Other (K)RAS-directed approaches
Cellular therapies
Encouraging data are emerging for TCR therapy in highly select patients with PDAC. A case report of autologous T‑cell therapy expressing HLA-C * 08:02–restricted TCRs targeting KRAS G12D indicated efficacy in two patients with chemotherapy-refractory PDAC, with one patient maintaining a durable PR lasting more than 6 months [26]. There are several ongoing phase I/II clinical trials evaluating TCR therapy directed against KRAS G12V (NCT04146298, NCT03190941) and KRAS G12D (NCT03745326) in PDAC.
KRAS vaccines
Vaccination offers potential to expand endogenous KRAS G12-directed T cells across diverse HLA backgrounds, with simplified manufacturing and off-the-shelf availability. So far, conventional peptide vaccines suffered from poor immunogenicity. By contrast, modifying antigens—KRAS G12D and KRAS G12R peptides—and adjuvants—Toll-like receptor 9 agonists—with diacyl lipids that associate with fatty-acid-binding pockets on endogenous albumin after injection (creating Amph vaccines) results in efficient delivery into antigen-presenting cells. The first results in the adjuvant setting (ELI-002 2P vaccine; AMPLIFY-201 trial) led by Prof. O’Reilly from the Memorial Sloane Kettering Cancer Center showed a biomarker reduction in 16 out of 20 and MRD biomarker or circulating DNA (ctDNA) clearance in 3 out of 20 cases [27]. Vaccines utilizing mRNA technology for KRAS-mutated PDAC include mRNA-5671, which encodes KRAS G12D-, G12V-, G13D-, and G12C-specific peptides, are currently under investigation in combination with pembrolizumab in a phase I trial in KRAS-mutant advanced cancer (NCT03948763).
Conclusion
The optimal strategy for RAS targeting in pancreatic ductal adenocarcinoma (PDAC) remains unresolved.
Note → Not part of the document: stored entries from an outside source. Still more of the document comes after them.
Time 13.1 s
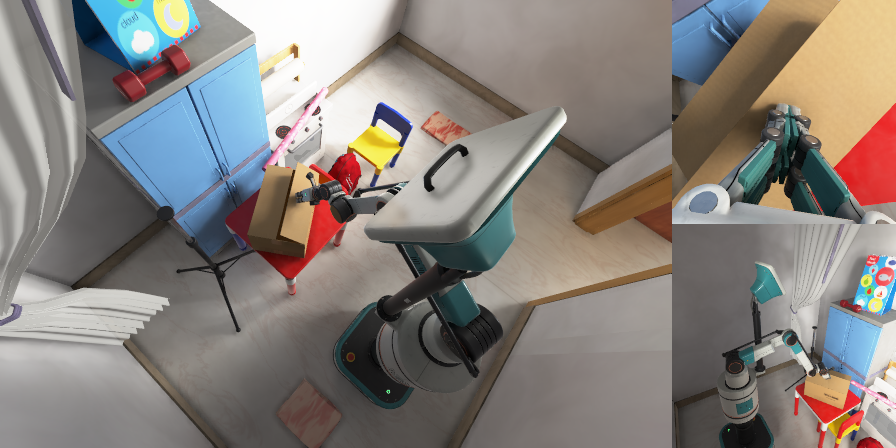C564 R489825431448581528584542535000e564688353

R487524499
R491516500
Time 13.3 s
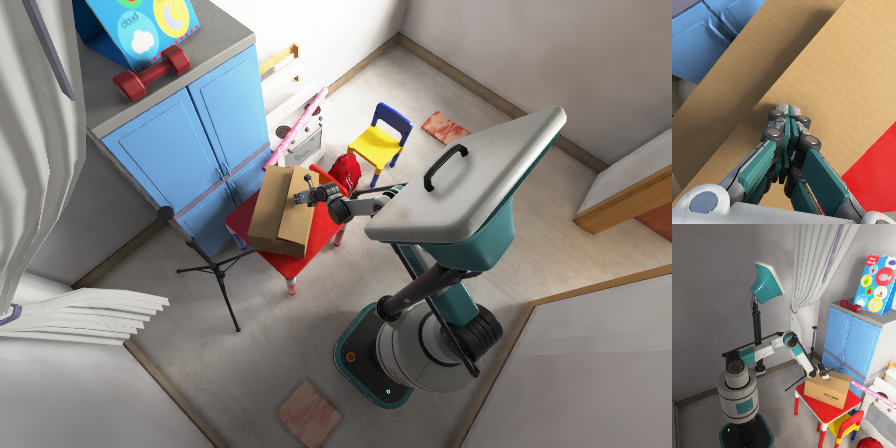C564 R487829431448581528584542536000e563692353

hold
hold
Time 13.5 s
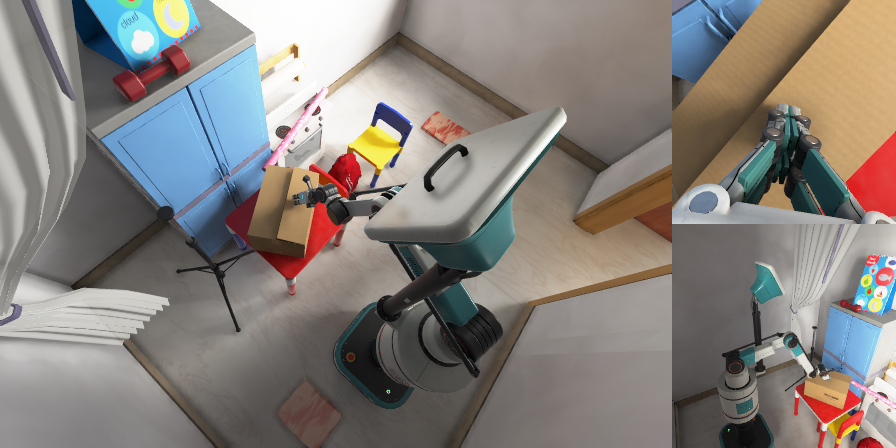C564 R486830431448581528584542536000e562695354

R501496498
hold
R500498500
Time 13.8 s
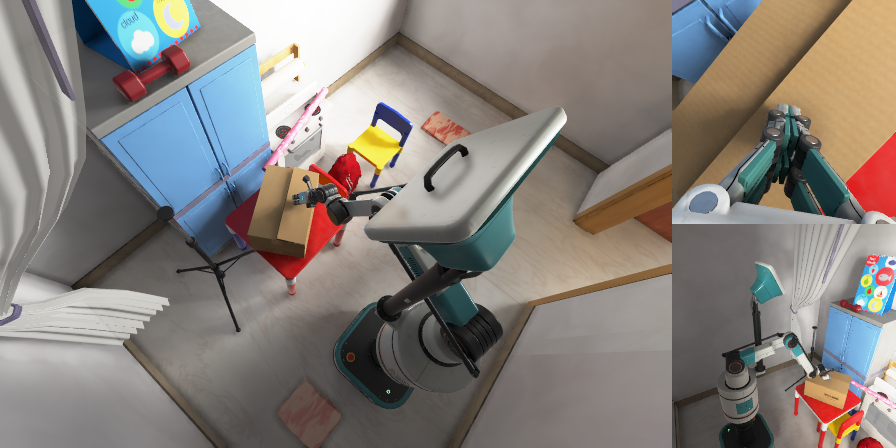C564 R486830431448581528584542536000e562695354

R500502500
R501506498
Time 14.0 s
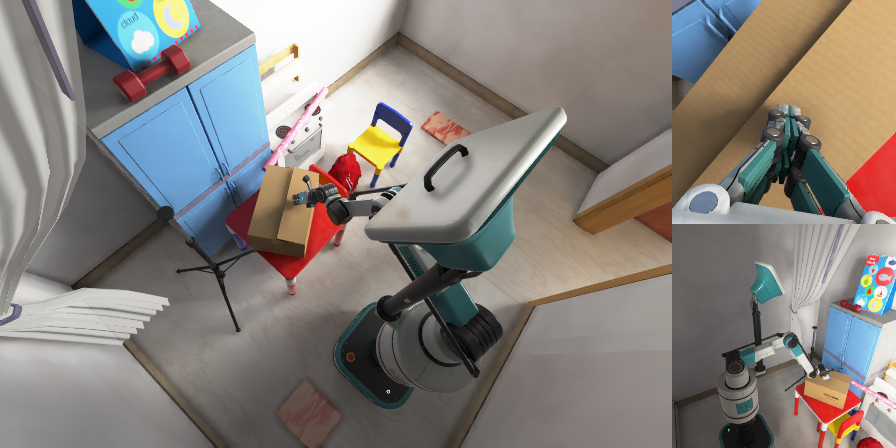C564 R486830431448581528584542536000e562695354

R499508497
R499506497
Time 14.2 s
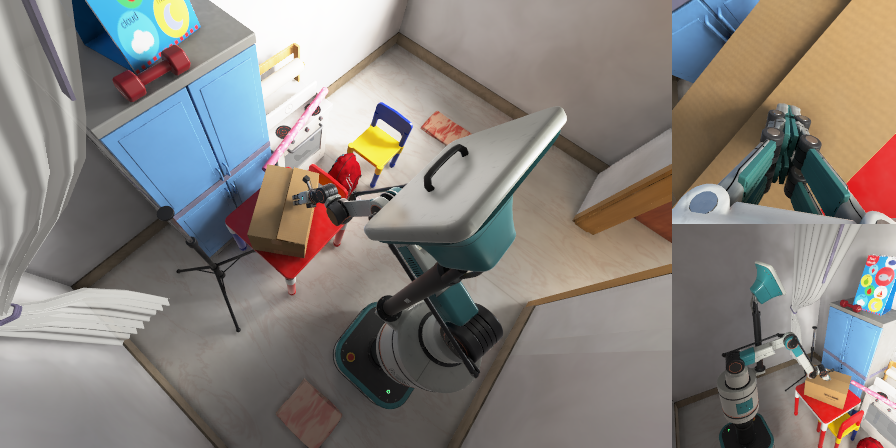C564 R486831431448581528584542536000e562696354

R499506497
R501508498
Mutant or isoform-selective KRAS inhibitors face challenges due to the emergence of de novo or acquired resistance. On the other hand, broad-spectrum pan-RAS (ON) inhibitors, which could be applicable to over 90% of PDAC patients, may disrupt physiological RAS wild-type signaling. The potential consequences and tolerability of such inhibition are still uncertain, highlighting the need for further investigation into balancing efficacy and safety in RAS-targeted therapies.
Conflict of interest
B. Doleschal declares that he/she has no competing interests.